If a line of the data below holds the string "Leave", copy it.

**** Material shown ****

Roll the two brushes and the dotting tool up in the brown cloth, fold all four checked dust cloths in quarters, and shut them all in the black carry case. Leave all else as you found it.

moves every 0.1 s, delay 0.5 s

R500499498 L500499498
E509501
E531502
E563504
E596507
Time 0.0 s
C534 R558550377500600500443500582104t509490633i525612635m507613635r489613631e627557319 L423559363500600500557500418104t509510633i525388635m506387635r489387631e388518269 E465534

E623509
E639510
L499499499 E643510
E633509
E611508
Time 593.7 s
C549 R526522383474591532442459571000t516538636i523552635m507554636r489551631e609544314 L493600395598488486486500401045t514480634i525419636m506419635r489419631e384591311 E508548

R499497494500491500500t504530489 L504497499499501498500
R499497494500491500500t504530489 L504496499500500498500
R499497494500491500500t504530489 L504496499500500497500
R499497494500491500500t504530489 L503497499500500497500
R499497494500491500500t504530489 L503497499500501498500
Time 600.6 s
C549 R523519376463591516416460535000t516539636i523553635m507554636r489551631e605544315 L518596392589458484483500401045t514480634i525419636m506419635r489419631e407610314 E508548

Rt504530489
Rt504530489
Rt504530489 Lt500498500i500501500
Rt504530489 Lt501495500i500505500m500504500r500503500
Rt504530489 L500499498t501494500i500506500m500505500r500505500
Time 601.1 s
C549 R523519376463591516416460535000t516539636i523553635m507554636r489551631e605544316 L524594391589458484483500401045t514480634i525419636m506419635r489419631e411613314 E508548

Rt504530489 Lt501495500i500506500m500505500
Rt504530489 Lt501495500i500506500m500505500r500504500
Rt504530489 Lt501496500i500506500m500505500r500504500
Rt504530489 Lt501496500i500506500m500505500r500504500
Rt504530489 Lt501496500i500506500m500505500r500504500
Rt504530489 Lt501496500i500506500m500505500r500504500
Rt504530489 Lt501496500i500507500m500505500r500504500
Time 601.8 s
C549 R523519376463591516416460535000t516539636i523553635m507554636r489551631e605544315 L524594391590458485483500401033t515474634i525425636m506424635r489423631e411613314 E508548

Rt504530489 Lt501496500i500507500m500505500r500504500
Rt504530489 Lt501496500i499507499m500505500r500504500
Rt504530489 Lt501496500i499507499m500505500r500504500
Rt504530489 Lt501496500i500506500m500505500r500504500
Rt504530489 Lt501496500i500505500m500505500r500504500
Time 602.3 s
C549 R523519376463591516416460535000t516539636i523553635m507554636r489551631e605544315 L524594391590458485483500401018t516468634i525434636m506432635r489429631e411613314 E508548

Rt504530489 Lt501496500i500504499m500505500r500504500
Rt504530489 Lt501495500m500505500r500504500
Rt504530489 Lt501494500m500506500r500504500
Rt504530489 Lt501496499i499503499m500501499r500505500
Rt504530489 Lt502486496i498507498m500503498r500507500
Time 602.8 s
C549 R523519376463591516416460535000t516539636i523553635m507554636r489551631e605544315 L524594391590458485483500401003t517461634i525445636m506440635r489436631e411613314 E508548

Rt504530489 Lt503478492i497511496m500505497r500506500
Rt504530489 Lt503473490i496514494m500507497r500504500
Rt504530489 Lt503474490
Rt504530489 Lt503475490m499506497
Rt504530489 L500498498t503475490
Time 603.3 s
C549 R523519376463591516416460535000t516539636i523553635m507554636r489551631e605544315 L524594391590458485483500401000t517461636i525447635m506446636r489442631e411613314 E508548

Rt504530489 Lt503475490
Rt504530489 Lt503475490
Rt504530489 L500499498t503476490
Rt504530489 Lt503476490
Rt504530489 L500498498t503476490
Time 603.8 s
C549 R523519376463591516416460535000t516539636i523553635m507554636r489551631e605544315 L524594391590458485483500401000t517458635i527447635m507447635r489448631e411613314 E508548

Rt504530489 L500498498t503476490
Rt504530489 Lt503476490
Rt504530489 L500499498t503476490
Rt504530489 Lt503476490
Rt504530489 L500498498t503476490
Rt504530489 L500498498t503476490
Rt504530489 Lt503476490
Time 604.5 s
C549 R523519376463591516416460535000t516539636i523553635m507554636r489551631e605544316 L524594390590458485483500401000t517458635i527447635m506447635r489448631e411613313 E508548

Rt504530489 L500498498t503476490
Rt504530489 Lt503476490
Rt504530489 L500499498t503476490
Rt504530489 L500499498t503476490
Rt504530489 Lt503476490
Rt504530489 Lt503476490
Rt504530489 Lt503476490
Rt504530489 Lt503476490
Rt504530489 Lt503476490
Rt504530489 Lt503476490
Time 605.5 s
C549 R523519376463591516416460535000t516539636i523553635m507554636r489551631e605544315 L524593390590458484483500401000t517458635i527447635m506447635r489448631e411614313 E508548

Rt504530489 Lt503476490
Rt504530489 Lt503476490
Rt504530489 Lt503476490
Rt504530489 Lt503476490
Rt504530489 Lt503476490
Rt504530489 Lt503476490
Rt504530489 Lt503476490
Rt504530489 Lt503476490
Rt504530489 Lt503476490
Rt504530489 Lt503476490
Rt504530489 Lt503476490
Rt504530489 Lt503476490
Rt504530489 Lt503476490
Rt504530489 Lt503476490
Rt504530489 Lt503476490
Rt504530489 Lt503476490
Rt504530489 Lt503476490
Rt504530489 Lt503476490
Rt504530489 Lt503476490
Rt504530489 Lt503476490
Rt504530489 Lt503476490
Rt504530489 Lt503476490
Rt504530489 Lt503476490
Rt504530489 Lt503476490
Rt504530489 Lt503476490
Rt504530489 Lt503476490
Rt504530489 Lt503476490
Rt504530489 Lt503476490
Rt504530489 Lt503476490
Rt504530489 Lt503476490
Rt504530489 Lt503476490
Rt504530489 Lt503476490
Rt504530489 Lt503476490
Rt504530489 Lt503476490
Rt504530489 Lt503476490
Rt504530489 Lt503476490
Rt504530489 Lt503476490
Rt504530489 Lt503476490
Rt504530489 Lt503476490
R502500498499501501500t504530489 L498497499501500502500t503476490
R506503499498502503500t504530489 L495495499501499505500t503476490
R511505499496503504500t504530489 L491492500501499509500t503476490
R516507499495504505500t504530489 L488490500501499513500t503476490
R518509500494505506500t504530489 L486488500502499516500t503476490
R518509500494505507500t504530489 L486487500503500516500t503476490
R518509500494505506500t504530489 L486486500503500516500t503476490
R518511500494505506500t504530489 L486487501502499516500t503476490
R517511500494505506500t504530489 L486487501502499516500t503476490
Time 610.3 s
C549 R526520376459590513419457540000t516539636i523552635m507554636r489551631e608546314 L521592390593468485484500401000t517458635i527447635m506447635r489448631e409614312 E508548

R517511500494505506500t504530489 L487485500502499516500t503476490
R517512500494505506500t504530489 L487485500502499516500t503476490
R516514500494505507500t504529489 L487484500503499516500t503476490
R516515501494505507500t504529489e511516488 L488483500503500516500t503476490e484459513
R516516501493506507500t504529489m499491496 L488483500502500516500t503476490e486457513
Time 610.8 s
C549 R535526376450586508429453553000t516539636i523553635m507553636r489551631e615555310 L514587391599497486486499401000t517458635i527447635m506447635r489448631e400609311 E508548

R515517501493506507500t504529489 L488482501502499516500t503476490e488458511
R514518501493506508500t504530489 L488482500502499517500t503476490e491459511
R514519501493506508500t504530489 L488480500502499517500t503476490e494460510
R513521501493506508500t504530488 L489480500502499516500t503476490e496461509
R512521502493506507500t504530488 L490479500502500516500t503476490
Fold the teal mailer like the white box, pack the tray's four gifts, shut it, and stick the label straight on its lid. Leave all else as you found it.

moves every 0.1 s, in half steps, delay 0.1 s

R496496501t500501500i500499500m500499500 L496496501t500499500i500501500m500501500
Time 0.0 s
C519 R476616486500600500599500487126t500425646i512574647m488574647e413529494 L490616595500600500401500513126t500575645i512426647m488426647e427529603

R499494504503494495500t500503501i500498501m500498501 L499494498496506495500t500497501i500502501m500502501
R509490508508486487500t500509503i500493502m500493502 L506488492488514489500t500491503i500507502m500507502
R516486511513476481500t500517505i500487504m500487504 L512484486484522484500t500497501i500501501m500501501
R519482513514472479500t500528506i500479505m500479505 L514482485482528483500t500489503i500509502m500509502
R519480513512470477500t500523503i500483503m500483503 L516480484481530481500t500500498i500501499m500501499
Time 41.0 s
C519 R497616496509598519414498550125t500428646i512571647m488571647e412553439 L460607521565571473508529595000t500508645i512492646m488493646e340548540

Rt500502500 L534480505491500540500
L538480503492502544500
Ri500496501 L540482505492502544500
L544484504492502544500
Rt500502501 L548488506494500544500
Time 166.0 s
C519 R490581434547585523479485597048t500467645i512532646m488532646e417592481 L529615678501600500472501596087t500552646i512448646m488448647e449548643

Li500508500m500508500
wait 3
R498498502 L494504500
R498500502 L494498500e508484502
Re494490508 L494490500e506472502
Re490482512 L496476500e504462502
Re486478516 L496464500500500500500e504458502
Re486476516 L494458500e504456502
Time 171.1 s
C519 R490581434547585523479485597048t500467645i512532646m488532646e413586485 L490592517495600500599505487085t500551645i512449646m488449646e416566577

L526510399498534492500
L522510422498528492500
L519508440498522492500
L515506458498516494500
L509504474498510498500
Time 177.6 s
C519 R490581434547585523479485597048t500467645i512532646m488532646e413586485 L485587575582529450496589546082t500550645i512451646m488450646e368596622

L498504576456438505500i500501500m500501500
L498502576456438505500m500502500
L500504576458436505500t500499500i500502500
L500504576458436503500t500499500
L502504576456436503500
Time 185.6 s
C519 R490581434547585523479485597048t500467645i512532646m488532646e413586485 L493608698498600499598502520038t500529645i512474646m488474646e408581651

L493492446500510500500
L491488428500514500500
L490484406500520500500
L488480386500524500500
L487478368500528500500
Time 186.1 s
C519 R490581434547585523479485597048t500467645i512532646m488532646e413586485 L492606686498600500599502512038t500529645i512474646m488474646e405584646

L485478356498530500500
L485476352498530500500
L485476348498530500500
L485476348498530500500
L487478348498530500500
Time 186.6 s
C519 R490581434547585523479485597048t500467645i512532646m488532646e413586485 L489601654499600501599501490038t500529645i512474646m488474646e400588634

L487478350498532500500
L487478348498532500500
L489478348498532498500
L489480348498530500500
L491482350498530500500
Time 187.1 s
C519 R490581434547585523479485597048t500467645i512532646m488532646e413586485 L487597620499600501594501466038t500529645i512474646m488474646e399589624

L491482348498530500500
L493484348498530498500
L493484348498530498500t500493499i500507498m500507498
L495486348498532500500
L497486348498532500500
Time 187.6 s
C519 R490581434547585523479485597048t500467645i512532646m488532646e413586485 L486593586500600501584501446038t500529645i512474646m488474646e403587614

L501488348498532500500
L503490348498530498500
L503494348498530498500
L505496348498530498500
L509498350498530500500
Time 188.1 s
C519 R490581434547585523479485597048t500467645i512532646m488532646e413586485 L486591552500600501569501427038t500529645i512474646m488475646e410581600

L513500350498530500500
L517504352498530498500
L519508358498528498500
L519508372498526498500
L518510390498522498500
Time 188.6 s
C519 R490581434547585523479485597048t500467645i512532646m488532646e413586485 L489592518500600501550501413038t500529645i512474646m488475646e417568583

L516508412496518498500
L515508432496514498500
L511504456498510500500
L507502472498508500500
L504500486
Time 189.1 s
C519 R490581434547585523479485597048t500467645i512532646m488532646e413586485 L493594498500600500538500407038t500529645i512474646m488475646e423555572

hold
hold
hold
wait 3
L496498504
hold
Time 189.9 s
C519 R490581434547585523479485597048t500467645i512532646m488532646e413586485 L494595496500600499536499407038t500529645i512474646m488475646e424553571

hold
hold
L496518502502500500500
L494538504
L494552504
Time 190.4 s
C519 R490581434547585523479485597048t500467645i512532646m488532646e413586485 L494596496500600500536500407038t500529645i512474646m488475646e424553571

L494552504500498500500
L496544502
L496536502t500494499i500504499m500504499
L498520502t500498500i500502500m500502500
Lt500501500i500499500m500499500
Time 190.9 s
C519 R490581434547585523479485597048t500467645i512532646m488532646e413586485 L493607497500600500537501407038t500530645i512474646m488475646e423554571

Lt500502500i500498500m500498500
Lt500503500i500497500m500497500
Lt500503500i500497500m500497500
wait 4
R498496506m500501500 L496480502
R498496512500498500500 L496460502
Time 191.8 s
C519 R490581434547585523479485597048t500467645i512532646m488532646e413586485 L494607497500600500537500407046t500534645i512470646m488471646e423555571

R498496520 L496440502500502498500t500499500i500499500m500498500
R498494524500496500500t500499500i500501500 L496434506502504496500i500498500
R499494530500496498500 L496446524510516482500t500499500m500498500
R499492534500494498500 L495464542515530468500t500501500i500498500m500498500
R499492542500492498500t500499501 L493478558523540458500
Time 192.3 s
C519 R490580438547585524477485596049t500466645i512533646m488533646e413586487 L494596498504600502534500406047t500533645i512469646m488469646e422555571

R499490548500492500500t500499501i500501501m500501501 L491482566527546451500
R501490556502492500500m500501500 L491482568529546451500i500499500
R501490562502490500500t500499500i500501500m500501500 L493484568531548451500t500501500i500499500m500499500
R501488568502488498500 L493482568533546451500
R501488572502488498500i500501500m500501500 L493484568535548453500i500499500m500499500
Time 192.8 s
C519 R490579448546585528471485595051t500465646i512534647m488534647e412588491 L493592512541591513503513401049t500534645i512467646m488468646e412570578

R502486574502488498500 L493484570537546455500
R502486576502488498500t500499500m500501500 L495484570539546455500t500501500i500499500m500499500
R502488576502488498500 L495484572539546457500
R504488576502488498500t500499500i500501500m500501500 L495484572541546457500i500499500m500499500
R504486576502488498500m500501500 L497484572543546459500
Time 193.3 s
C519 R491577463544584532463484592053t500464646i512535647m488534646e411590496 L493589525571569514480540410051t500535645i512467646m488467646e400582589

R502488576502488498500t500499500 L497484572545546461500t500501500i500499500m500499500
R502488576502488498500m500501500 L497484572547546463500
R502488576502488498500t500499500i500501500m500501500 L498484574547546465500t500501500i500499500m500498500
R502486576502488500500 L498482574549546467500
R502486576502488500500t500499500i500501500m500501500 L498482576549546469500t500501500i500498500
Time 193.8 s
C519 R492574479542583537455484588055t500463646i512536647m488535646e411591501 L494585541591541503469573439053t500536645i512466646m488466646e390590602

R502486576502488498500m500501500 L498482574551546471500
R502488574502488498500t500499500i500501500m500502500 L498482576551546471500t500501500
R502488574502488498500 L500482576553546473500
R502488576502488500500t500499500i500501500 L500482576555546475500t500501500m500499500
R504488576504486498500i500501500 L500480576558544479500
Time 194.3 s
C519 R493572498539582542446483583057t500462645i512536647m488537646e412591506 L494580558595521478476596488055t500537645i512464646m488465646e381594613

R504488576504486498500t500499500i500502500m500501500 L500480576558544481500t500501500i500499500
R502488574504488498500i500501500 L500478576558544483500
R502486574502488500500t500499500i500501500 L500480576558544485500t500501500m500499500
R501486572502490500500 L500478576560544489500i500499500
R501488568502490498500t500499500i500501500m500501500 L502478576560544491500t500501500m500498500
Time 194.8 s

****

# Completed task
Roll the two brushes and the dotting tool up in the brown cloth, fold all four checked dust cloths in quarters, and shut them all in the black carry case. Leave all else as you found it.
Fold the teal mailer like the white box, pack the tray's four gifts, shut it, and stick the label straight on its lid. Leave all else as you found it.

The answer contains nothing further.